Victims of non-consensual pornography suffer devastating harm. Unwanted publication of one's intimate pictures can damage employment prospects, destroy relationships, and exact an immense psychological toll. Many victims experience intense harassment and threats to physical safety--both online and offline--as a direct result of the publication of the pictures. Several victims have committed suicide.
In recognition of these harms, twelve states, most recently including Colorado, have already criminalized non-consensual pornography. Legislation is pending in several others and at the federal level.
The new Colorado law creates two misdemeanors.
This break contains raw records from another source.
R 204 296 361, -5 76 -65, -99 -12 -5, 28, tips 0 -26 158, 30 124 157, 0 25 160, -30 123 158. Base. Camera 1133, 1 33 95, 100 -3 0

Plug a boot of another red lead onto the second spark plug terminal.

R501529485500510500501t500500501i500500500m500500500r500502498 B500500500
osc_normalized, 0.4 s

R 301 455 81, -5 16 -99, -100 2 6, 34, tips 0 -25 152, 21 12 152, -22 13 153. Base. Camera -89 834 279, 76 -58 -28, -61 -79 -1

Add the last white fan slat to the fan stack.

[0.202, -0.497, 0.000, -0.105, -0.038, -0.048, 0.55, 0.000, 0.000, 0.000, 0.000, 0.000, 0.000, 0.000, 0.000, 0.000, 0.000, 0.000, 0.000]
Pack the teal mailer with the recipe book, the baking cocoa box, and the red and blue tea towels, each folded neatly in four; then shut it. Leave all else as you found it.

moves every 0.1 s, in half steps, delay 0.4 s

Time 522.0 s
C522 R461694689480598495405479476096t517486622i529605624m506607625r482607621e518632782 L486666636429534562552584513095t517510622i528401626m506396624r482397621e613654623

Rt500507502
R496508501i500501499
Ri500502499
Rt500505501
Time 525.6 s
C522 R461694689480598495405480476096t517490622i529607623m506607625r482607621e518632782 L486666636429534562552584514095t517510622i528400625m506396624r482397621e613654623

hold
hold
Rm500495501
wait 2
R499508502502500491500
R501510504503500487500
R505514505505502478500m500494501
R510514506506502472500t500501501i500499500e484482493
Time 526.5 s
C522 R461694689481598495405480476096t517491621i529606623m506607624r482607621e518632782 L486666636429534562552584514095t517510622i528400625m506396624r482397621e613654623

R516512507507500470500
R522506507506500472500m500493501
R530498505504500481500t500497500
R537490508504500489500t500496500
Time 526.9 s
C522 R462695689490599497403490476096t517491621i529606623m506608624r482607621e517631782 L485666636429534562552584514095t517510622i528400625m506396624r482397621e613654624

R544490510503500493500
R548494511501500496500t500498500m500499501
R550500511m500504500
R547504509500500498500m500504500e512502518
One applies when an individual posts intimate pictures to harass the victim by causing severe emotional distress; the other when the pictures are posted for monetary gain. Both offenses apply only to posting on social media either without consent or when the perpetrator should have known that the person depicted reasonably expected that the pictures would remain private. Neither applies to pictures related to a newsworthy event or to events related to public figures.
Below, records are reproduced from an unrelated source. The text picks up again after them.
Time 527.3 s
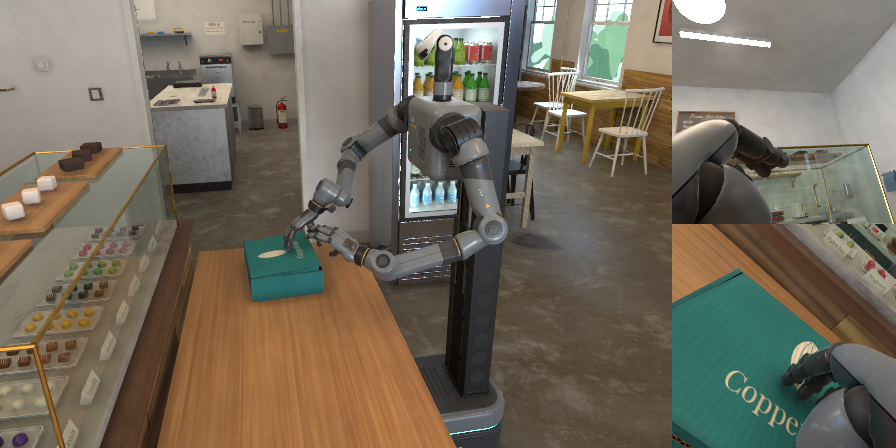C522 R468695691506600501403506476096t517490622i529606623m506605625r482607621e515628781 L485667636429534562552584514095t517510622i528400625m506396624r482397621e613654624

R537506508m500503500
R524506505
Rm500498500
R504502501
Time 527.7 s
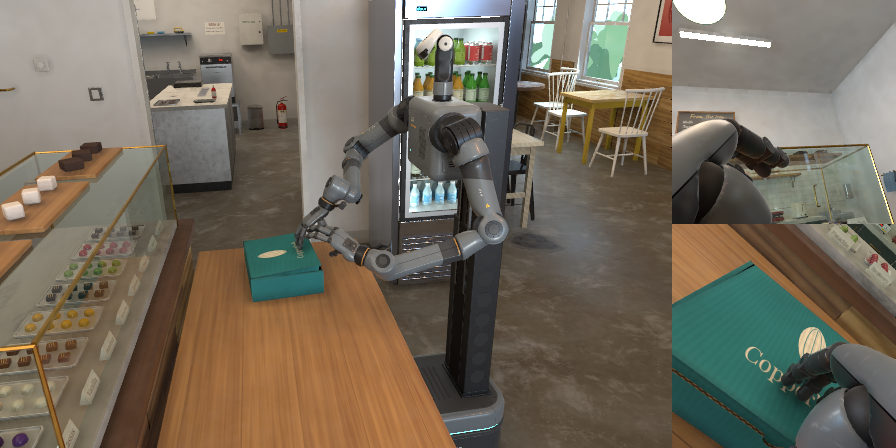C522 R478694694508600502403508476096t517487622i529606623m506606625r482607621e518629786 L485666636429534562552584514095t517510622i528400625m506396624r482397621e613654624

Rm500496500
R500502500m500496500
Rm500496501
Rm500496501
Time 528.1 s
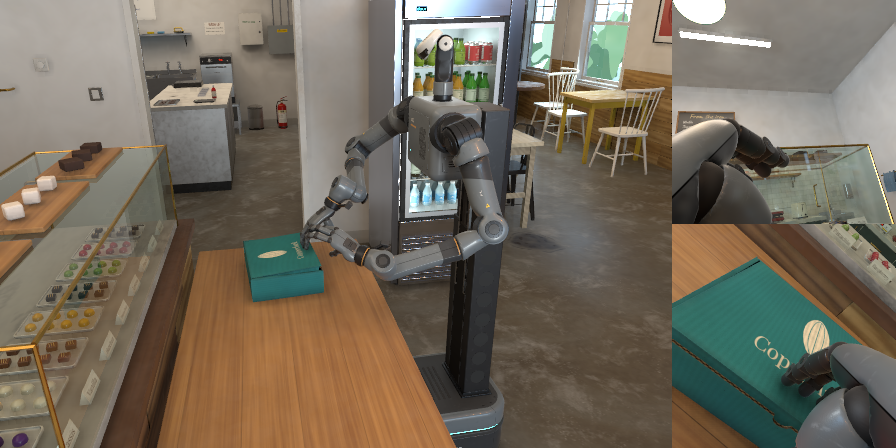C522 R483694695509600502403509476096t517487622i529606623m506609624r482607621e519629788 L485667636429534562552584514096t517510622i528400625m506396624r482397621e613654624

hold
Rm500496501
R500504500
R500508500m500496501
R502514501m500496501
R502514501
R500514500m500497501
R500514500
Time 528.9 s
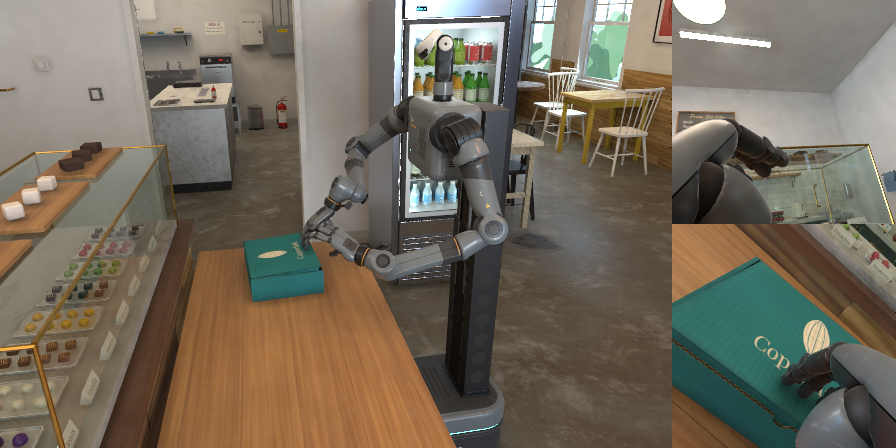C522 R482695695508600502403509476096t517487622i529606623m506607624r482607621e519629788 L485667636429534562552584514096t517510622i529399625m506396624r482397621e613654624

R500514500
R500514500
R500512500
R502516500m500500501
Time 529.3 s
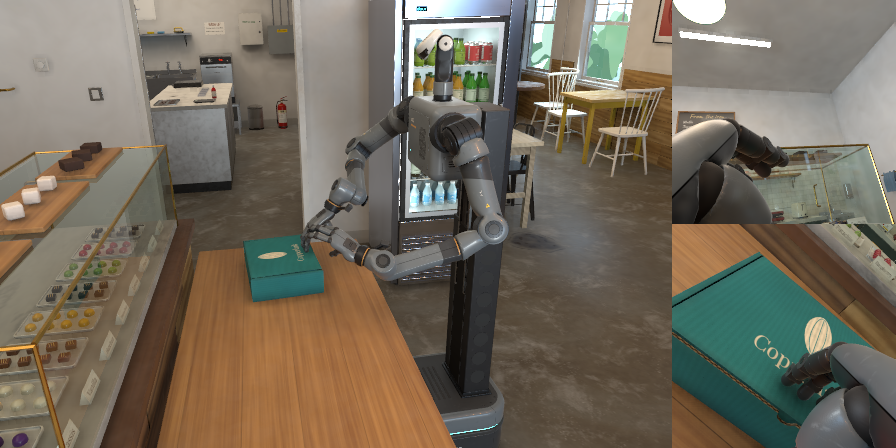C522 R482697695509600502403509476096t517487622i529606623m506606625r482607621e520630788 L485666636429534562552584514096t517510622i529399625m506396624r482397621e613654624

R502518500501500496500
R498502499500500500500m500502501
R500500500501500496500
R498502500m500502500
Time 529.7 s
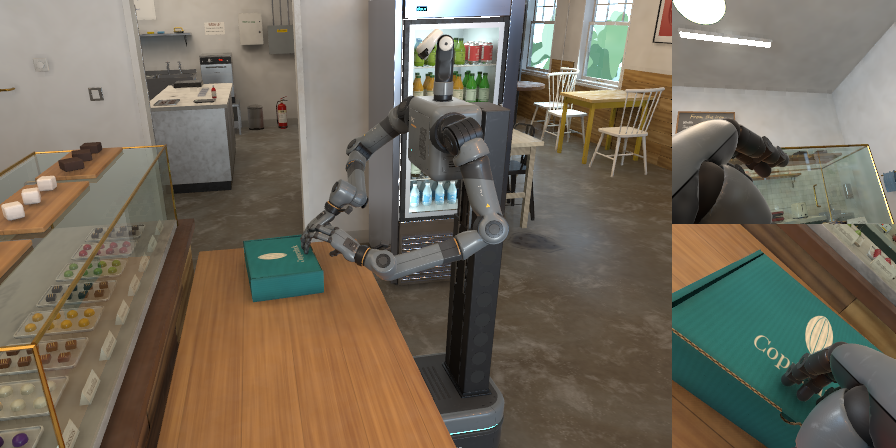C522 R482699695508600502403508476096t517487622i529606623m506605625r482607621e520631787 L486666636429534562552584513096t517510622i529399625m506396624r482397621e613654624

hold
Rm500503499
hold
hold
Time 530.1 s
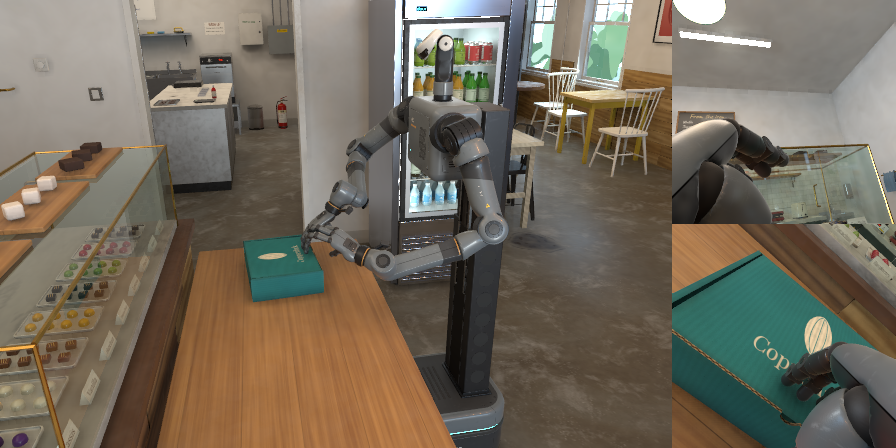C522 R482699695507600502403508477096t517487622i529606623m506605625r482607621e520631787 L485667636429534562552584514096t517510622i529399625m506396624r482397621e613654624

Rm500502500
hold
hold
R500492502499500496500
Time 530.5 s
Some have questioned whether criminalizing non-consensual pornography infringes on protected expression. While this is an important concern, we believe that Colorado's new law survives constitutional scrutiny. The First Amendment has never shielded all expression: the Supreme Court has held that the government can regulate certain unprotected categories of speech that, like non-consensual pornography, cause egregious harm and lack social value. Indeed, victims have already turned to civil remedies such as copyright law, which courts have repeatedly held constitutional. And the ACLU--typically critical of laws that infringe on expression--agrees that criminal laws can withstand constitutional scrutiny if they comply with requirements that the Colorado law meets.
It's true that the Supreme Court has never explicitly addressed non-consensual pornography. But the Supreme Court had also never addressed obscenity until it addressed obscenity, nor had it addressed child pornography until it addressed child pornography. Technological developments enable both inspiring new forms of communication and awful new mechanisms of abuse. The First Amendment is subject to ongoing interpretation as the world it regulates continues to evolve. Non-consensual pornography closely resembles other forms of unprotected expression and should be categorized with them.
Others might object that non-consensual pornography--while repugnant--should not be criminalized because civil law provides adequate remedies. For example, copyright law allows some victims to sue for damages and have their pictures removed, and tort law permits suits for invasion of privacy, intentional infliction of emotional distress, and similar claims. Such lawsuits play an important role, but they provide an incomplete remedy. Civil litigation is expensive, and not everyone can afford a lawyer. Copyright law only provides a remedy when the victim owns the copyright to the picture, which is often not the case if someone else took the picture. Some perpetrators of non-consensual pornography are insolvent, so victims would recover little or nothing. Most importantly, even large civil damages awards won't solve the real problem. Once published online, non-consensual pornography is often downloaded and reposted innumerable times. Preventing initial posting is critical, and criminalization supplies an important deterrent.
The new Colorado crimes will be Class 1 misdemeanors, punishable by a maximum $10,000 fine and a year imprisonment. This category also includes such offenses as unlawful telemarketing practices, late payment of gambling taxes, and failure to present evidence of car insurance. The serious harm caused by publishing intimate pictures without permission deserves punishment at least as severe as these acts. Indeed, some states have made non-consensual pornography a felony.
The law is legally sound and good policy. We are glad to have it on the books in our state.